Another prominent economist has warned that the bottom may soon drop out of the dollar completely as the currency hits fresh lows and continues to sink worldwide.

Peter Schiff, a dollar-bear at Security Pacific Capital, told the London Telegraph that the greenback faced the danger of outright collapse as countries in Asia and the Middle East mull plans to break their dollar pegs, which are fueling inflation across the region.

"The decline could accelerate rapidly. The world is still holding a lot of dollars it doesn't need," he said.

Schiff is well respected amongst the major financial publications, primarily due to the fact that over two years ago he accurately forecast that the U.S. housing market was a bubble that would soon come to bust, and also that the crisis would extend to the credit card lending industry.

Schiff is also the economic advisor for Ron Paul's Presidential campaign.

The greenback reached a record low of $1.5651 against the euro yesterday, meaning it has lost 15 percent against the euro since September alone. It also dipped below 100 yen, its lowest level in 12 years, and fell below parity with the Swiss franc for the first time in history today.

Other analysts share Schiff's fear of a total dollar collapse. Mitul Kotecha, head of currency strategy at Credit Agricole, said: "The real risk remains that we get a dollar rout. The news from from the US is consistently negative and investors are actually not overly long euros."

The Negative dollar sentiment is now becoming global, with nations who have traditionally accepted the dollar as equal to or better than local currency now rejecting it outright. Reports suggest that the once mighty dollar is no longer good enough even for Manhattan flea market traders:

In Manhattan's Bowery district, Billy LeRoy, the owner of Billy's Antiques & Props, prefers payment in euros so he can stockpile the currency for his annual antique buying trip to Paris.
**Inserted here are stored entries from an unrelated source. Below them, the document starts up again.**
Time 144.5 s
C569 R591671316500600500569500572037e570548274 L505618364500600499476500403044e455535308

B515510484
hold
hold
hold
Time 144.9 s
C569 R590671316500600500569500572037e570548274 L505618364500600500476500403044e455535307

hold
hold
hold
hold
"Whip out dollars at the French flea market now, and they'll shoo you away," he said at his store near apartment buildings where Europeans are snapping up units because they've become dirt cheap. "Before it was like the second coming of Christ, but now they don't want it or if they do take dollars, they're going to take their pound of flesh."

Other nations mulling a turn away from the dollar peg are likely to be influenced by the fact that the Chinese yuan has risen to the highest level since the end of its dollar link in 2005.
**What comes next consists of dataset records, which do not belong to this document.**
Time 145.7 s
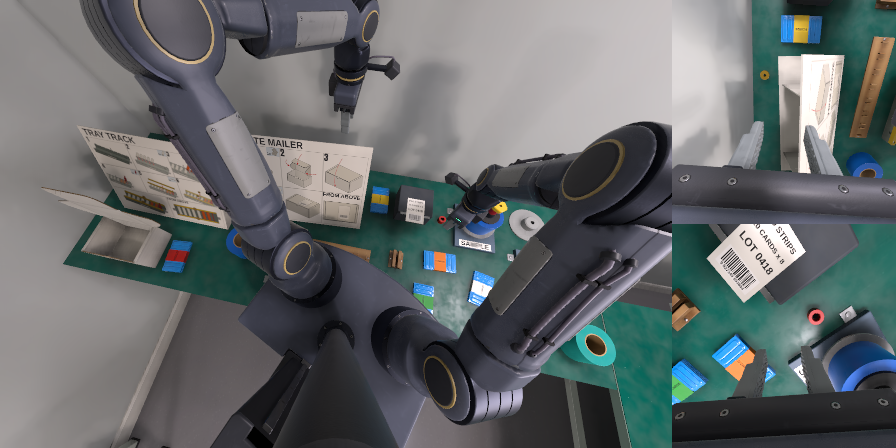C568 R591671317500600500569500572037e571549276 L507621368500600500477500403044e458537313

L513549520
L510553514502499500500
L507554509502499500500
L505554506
As the Financial Times reports, analysts are in no doubt that the weakness of the dollar is being caused by Fed rate cuts and injections of liquidity, which it says constitute efforts to steady markets.

Executives, investors and politicians say they're becoming increasingly worried. Dollars are ``printed on toilet paper,'' Marc Faber, managing director of Marc Faber Ltd., said in an interview with Bloomberg Television.

Yesterday U.S. Treasury Secretary Henry Paulson again repeated the now engrained mantra that he backs a "strong dollar'' and refused to elaborate when questioned at a press conference in Washington.

"The "strong dollar" message is so familiar, and is uttered with such unfailing regularity, that market observers often roll their eyes when they hear it, and short-term traders pay it little heed," reports Market Watch.

In the wake of the news that the G7 nations may intervene to shore up the dollar, analysts have stated that such action may now be futile considering that the Fed is seemingly unfazed by the currency's total degradation and has the ability to effectively "pull rank" over policy makers who may be genuinely worried about the decline.

Supporting the dollar may also prove futile, as its decline partly reflects the Fed's cuts and the ECB's decision not to follow, said Chris Turner at ING Financial Markets.

The Fed has cut its main rate by 2.25 percentage points since September to 3 percent, while the ECB's rate is still at a six-year high of 4 percent.

"Failed intervention is worse than no intervention,'' said Turner, ING's head of currency research in London. "Policy makers have their hands tied and will defer to the global priority of the Fed slashing interest rates.''

Meanwhile the corporate media in the US continues to echo the Bush administration's snowjob policy on the dollar crisis by ludicrously citing "experts" who claim that the unprecedented plunge of the greenback is "not necessarily a bad thing for the U.S. economy."